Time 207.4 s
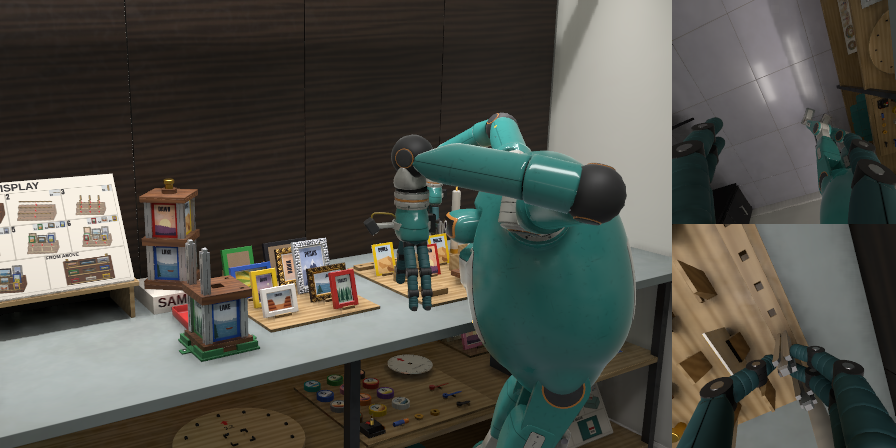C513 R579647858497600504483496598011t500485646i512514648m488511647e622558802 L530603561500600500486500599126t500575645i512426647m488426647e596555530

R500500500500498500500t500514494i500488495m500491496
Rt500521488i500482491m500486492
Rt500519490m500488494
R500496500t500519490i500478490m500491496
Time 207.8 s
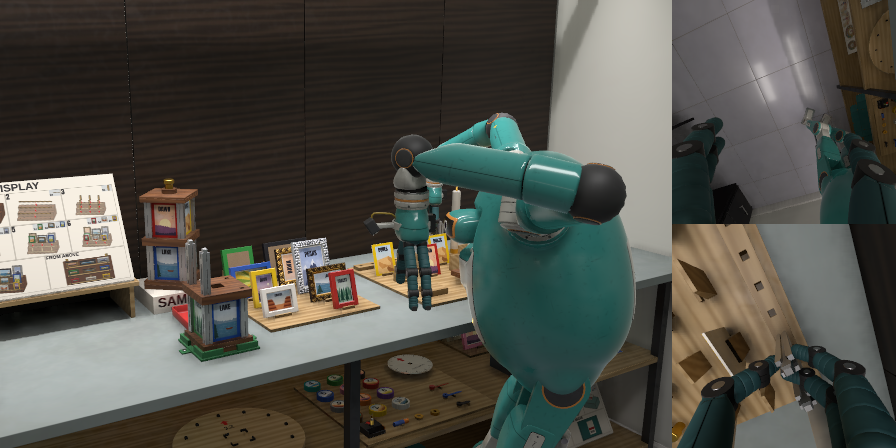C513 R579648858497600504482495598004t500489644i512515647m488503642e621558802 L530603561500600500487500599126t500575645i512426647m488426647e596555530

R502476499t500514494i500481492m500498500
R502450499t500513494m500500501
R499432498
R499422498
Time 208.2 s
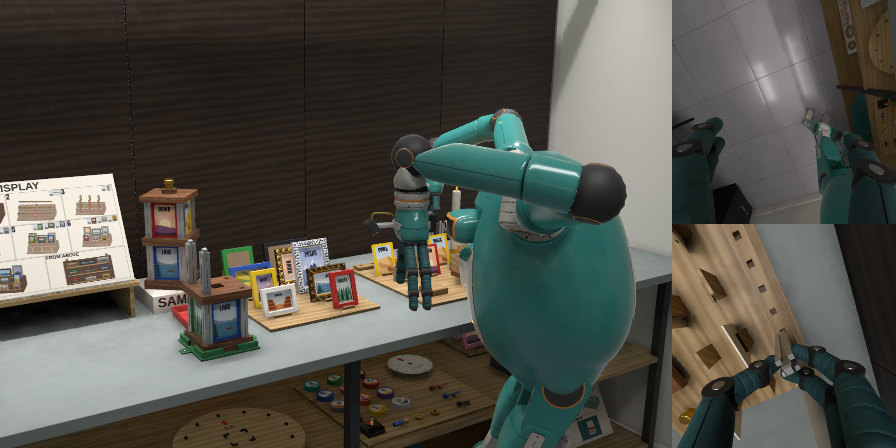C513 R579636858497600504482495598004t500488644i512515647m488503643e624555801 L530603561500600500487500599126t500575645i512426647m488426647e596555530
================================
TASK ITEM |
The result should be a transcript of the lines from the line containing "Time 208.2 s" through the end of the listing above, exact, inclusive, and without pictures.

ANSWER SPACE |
Time 208.2 s
C513 R579636858497600504482495598004t500488644i512515647m488503643e624555801 L530603561500600500487500599126t500575645i512426647m488426647e596555530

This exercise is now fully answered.